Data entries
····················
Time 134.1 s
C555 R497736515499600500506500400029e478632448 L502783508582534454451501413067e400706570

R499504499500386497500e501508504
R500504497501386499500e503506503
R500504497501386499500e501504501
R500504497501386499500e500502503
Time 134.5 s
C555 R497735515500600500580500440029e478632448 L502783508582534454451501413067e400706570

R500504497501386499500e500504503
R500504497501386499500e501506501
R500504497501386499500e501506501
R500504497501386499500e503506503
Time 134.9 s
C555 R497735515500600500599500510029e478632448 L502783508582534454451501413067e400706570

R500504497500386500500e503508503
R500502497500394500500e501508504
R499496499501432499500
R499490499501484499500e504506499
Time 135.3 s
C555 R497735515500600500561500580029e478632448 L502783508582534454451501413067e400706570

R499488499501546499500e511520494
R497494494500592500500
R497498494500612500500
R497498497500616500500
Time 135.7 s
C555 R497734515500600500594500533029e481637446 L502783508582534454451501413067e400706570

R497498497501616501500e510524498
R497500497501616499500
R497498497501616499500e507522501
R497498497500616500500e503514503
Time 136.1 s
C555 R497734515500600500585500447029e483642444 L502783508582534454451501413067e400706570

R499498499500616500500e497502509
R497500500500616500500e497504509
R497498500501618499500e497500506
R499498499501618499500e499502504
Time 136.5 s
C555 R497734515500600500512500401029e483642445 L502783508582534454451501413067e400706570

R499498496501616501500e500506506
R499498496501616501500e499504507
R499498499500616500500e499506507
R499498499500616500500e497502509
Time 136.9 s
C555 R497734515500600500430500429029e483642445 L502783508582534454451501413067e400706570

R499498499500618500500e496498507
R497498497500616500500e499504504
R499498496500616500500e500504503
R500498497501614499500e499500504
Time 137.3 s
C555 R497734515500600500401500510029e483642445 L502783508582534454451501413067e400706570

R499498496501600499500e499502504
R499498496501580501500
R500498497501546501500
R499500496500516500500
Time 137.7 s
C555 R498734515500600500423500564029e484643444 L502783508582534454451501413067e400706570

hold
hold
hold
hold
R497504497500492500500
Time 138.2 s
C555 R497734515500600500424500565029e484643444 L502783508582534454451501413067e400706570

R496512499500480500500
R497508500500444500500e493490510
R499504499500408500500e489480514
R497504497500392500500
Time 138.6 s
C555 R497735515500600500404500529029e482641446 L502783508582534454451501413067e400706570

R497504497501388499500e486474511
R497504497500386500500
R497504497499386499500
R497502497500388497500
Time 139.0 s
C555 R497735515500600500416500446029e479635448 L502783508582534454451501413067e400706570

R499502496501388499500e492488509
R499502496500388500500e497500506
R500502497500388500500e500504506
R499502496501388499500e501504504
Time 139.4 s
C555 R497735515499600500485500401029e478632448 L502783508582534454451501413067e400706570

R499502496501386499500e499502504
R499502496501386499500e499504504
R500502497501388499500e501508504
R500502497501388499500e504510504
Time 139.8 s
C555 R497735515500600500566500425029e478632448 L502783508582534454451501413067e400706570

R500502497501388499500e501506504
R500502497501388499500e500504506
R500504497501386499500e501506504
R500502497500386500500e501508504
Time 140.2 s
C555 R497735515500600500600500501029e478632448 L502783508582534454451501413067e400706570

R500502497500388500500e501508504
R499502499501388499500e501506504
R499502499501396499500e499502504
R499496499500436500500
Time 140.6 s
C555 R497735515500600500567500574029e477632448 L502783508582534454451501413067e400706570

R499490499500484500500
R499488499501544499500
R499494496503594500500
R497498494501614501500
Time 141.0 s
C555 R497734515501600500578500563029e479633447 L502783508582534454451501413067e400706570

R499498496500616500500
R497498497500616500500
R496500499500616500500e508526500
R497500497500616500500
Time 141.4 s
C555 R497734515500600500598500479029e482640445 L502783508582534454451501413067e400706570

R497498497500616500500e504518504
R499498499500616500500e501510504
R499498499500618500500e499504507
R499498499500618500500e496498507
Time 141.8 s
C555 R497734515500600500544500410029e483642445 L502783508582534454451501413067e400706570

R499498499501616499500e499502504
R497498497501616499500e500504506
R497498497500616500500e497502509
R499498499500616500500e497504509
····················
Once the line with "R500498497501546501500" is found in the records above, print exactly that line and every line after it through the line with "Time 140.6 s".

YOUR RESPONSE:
R500498497501546501500
R499500496500516500500
Time 137.7 s
C555 R498734515500600500423500564029e484643444 L502783508582534454451501413067e400706570

hold
hold
hold
hold
R497504497500492500500
Time 138.2 s
C555 R497734515500600500424500565029e484643444 L502783508582534454451501413067e400706570

R496512499500480500500
R497508500500444500500e493490510
R499504499500408500500e489480514
R497504497500392500500
Time 138.6 s
C555 R497735515500600500404500529029e482641446 L502783508582534454451501413067e400706570

R497504497501388499500e486474511
R497504497500386500500
R497504497499386499500
R497502497500388497500
Time 139.0 s
C555 R497735515500600500416500446029e479635448 L502783508582534454451501413067e400706570

R499502496501388499500e492488509
R499502496500388500500e497500506
R500502497500388500500e500504506
R499502496501388499500e501504504
Time 139.4 s
C555 R497735515499600500485500401029e478632448 L502783508582534454451501413067e400706570

R499502496501386499500e499502504
R499502496501386499500e499504504
R500502497501388499500e501508504
R500502497501388499500e504510504
Time 139.8 s
C555 R497735515500600500566500425029e478632448 L502783508582534454451501413067e400706570

R500502497501388499500e501506504
R500502497501388499500e500504506
R500504497501386499500e501506504
R500502497500386500500e501508504
Time 140.2 s
C555 R497735515500600500600500501029e478632448 L502783508582534454451501413067e400706570

R500502497500388500500e501508504
R499502499501388499500e501506504
R499502499501396499500e499502504
R499496499500436500500
Time 140.6 s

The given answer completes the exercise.